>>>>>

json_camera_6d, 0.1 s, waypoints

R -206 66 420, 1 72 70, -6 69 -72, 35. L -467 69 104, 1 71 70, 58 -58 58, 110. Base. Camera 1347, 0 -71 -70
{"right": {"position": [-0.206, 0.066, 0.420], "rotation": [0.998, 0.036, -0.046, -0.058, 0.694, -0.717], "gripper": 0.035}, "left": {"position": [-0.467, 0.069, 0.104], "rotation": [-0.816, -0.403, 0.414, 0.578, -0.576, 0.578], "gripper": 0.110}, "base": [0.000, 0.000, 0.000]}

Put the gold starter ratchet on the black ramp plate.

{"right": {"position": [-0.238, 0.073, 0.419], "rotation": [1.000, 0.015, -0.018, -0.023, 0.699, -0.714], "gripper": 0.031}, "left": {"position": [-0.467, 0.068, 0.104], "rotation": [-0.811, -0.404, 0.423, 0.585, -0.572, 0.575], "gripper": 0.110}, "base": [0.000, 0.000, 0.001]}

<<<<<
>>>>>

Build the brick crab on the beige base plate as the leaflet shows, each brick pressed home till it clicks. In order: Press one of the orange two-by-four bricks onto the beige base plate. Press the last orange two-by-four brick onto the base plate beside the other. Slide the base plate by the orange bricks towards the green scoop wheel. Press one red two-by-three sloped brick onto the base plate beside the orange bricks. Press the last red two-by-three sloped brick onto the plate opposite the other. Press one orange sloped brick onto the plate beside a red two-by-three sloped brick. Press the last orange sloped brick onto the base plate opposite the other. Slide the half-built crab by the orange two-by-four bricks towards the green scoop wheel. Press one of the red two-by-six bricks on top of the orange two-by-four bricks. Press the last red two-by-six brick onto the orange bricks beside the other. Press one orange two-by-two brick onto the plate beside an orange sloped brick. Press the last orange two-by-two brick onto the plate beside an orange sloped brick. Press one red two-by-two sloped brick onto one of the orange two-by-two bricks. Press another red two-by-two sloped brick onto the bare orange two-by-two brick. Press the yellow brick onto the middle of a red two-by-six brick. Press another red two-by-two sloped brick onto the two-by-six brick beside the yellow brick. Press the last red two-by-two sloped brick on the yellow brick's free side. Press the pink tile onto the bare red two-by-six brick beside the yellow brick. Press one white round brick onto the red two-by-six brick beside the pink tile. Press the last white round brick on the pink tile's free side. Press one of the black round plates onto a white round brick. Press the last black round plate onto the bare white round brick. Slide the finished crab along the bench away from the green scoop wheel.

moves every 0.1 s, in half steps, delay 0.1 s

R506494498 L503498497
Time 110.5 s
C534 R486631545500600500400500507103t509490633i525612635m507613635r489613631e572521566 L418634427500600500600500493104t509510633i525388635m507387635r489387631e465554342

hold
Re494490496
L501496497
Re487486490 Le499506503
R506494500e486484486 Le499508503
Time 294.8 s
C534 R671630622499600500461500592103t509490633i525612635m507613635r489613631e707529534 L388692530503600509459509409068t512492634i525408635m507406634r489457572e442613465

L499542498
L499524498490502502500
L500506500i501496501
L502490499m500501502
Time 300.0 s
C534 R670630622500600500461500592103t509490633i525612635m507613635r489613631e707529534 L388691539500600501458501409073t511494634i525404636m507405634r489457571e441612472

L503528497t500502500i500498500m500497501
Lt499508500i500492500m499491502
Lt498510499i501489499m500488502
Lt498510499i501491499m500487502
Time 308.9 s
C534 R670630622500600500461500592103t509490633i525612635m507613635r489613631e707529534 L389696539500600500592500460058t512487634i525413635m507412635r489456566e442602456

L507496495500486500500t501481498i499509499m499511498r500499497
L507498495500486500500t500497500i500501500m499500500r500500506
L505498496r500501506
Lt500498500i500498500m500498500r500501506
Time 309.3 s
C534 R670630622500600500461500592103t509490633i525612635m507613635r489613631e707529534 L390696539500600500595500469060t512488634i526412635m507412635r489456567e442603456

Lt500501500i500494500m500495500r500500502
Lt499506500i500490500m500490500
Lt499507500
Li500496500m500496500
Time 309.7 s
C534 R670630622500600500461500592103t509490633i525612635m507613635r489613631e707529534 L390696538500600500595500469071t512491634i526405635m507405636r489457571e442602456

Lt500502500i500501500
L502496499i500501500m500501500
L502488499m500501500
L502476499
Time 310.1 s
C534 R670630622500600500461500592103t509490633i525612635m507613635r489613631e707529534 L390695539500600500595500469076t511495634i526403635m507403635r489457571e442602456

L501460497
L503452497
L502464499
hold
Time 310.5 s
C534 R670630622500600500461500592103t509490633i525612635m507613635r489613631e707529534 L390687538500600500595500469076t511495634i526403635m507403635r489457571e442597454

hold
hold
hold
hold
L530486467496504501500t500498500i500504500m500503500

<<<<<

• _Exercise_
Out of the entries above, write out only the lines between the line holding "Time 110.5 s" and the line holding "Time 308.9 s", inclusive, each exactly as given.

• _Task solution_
Time 110.5 s
C534 R486631545500600500400500507103t509490633i525612635m507613635r489613631e572521566 L418634427500600500600500493104t509510633i525388635m507387635r489387631e465554342

hold
Re494490496
L501496497
Re487486490 Le499506503
R506494500e486484486 Le499508503
Time 294.8 s
C534 R671630622499600500461500592103t509490633i525612635m507613635r489613631e707529534 L388692530503600509459509409068t512492634i525408635m507406634r489457572e442613465

L499542498
L499524498490502502500
L500506500i501496501
L502490499m500501502
Time 300.0 s
C534 R670630622500600500461500592103t509490633i525612635m507613635r489613631e707529534 L388691539500600501458501409073t511494634i525404636m507405634r489457571e441612472

L503528497t500502500i500498500m500497501
Lt499508500i500492500m499491502
Lt498510499i501489499m500488502
Lt498510499i501491499m500487502
Time 308.9 s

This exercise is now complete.